Я спросил Еву, посещает ли она психологические курсы. Она ответила, что сама она не психолог, но очень советовала бы мне изучить эту практику, хотя в глубине души не верит, что можно научить человека вникать в чьи-то переживания. Как бы то ни было, но она расценивает сдержанность Валери, то, что Валери трудно было рассказывать о себе, как проявление стыдливости и особой тактичности. Кроме того, Валери знала, насколько сложно вообще передать словами такую непростую и противоречивую материю, какой являются чувства. В душе у Валери царил хаос, она сама сказала об этом Еве. Она чувствовала себя виновной и невиновной, подавленной и счастливой, опустошенной и переполненной — и притом зачастую одновременно. Но и это тоже только намек на ее тогдашнее положение, и, в сущности, надо радоваться, что она вышла из этой ситуации, отделавшись лишь нервным расстройством — вместо того чтобы просто сойти с ума.

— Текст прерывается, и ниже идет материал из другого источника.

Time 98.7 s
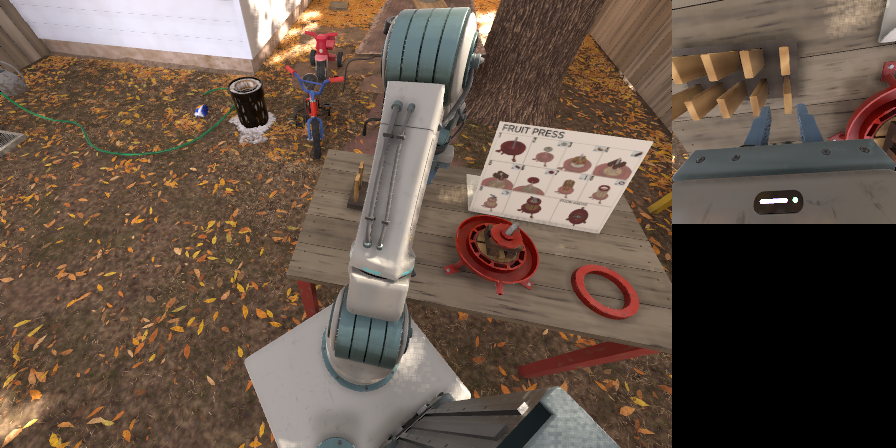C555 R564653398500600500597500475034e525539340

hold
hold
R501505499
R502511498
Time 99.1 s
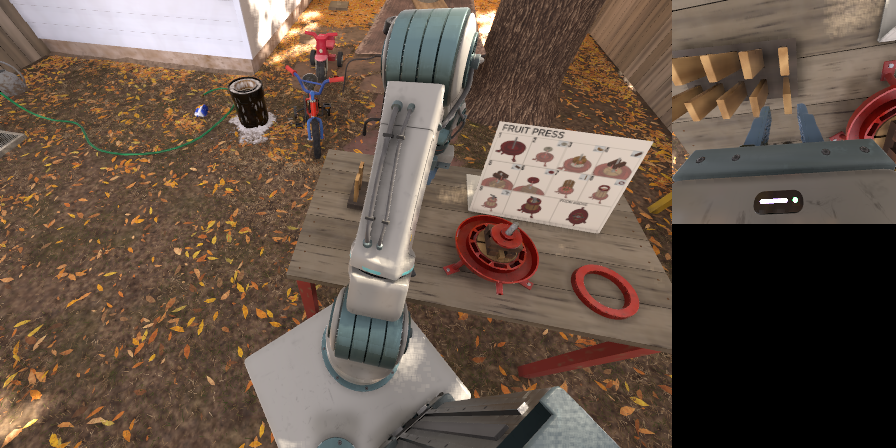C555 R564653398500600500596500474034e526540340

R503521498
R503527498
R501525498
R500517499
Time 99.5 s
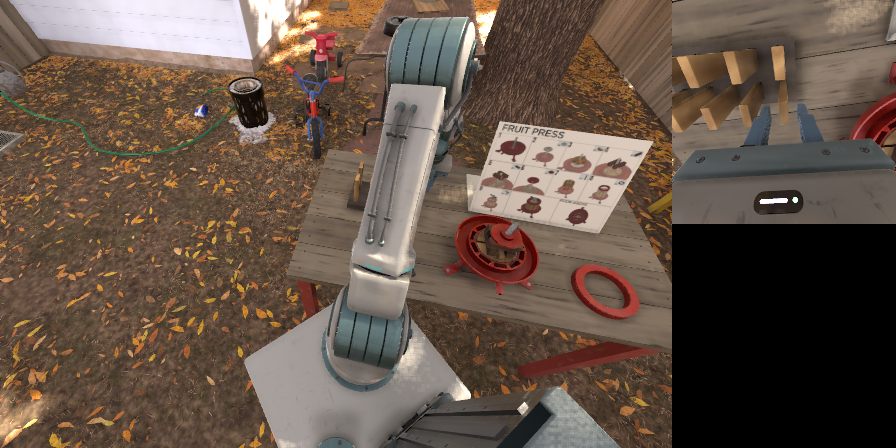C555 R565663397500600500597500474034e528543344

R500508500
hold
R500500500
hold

— Я, между прочим, тоже вышел из этой ситуации с расстроенными нервами, — сказал я, — только Валери объясняла это совершенно иначе. О хаосе чувств никогда не было речи, и я его почти не замечал, так что сейчас мне довольно трудно вообще в него поверить.
Ева вздохнула — так вздыхают, когда дают понять человеку, что от него устали и не видят смысла продолжать с ним разговор. И все-таки я задал еще один вопрос — хотя на самом деле мне нужно было сменить тему и заговорить о Лоосе, — не потому ли Валери ухватилась за меня, что в ее браке назревал кризис? Этого она не знает, сказала Ева, потому что Валери не делилась с ней подробностями своих отношений с мужем. Валери словно бы выстроила защитный вал вокруг своего брака, и она, Ева, отнеслась к этому с уважением и никогда не пыталась проникнуть за эту преграду. Когда же Валери порой как бы между прочим начинала говорить о Феликсе, голос у нее звучал удивительно тепло, в нем слышалось уважение, даже любовь. Так что ей, Еве, было нелегко догадаться, что заставляет эту женщину бросаться в объятия другого. Она предполагает только, что сейчас Валери уже этого не хочется. Однако она может с уверенностью сказать: причиной происшедшего не были ни вульгарное стремление к разнообразию, ни присущее бабникам искусство соблазна. Слово «бабник» я пропустил мимо ушей и сказал: жаль, что их брачный союз не удалось восстановить. В сущности, я на это рассчитывал, искренне на это надеялся и желал этого им обоим.
— «Прав будь, человек, милостив и добр»,[5] — продекламировала Ева.
Я выслушал равнодушно и это замечание, добавив только, что, с другой стороны, понимаю Феликса: распахнуть дверь перед неверной женщиной, которая просится обратно, — такое не каждому дано.